ROLES THAT DON’T DIE ON PAPER

Data governance rarely fails because of technology.

It fails because of unclear roles.

Data owner, data steward, AI officer, data trustee.

These roles do not exist to make organizational charts look prettier.

They exist because EU law enforces them.

I help define roles in such a way that they work in everyday life:

  • with clear tasks
  • realistic competencies
  • and genuine responsibility

Not everyone needs a new committee.

But everyone needs clarity about who is allowed to make decisions and who is not. Or as a data scientist once said in one of my workshops on data governance (including for GFU, here: https://www.gfu.net/s3711):

“We have the problem that no one knows who is responsible for the data we are supposed to process.”

With the AI Act, it is now clear:

Data quality is no longer a “nice to have.”

It is a prerequisite for approval.

Representativeness, completeness, timeliness, bias control—these are not buzzwords, but criteria by which systems will be measured in the future.

That’s why I don’t treat data quality in isolation, but as an integral part of governance:

  • with measurable rules
  • quality gates
  • monitoring
  • and documented decisions

Not perfect.

But explainable. And defensible.

TOOLS ARE AIDS – NOT SAVIOURS

Data catalogs, business data dictionaries, compliance tools:

They can help a lot.

But they are no substitute for decisions.

I always advise on tool strategies from an architectural perspective:

  • Interoperable instead of proprietary
  • Auditable instead of convenient
  • Connectable instead of shiny

Technology is an enabler.

Governance arises elsewhere: in minds, processes, and responsibilities.
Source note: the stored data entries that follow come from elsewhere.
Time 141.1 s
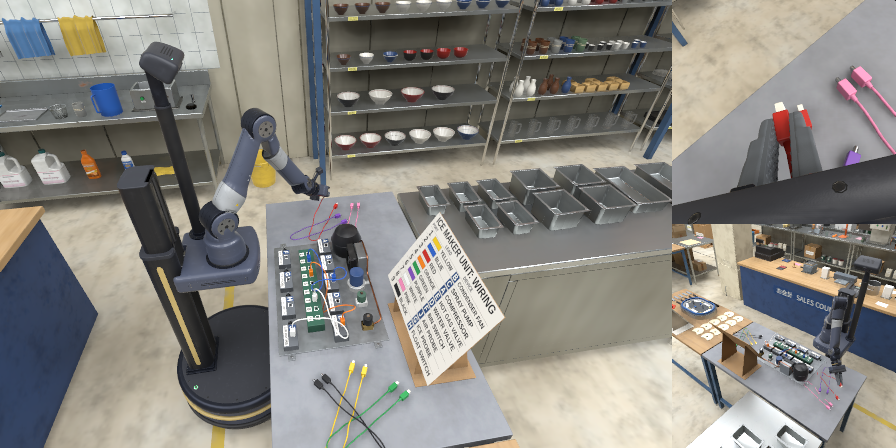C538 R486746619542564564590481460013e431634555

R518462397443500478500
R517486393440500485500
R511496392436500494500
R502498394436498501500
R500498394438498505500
CHANGE MANAGEMENT: THE UNCOMFORTABLE PART

Data governance changes power.

Who has access.

Who decides.

Who has to explain.

That’s why it often fails quietly, not infrequently passively-aggressively, through resistance, ignorance, or withdrawal.

I consciously work with change mechanisms that don’t “sell” governance as control (fear works well in dictatorships but is deterrent and thus reduces the workforce of intrinsically motivated people),

but as a space of opportunity:

  • for better decisions
  • for trustworthy AI
  • for genuine collaboration

Governance that no one understands will be circumvented.

IN A NUTSHELL

I build data governance for organizations

that want to use data without having to justify it later.

Not to the maximum extent.

But appropriately.

Not dogmatically.

But sustainably.

If you don’t see data governance as a compulsory exercise, but as a prerequisite for responsible value creation, then we are probably on the same page.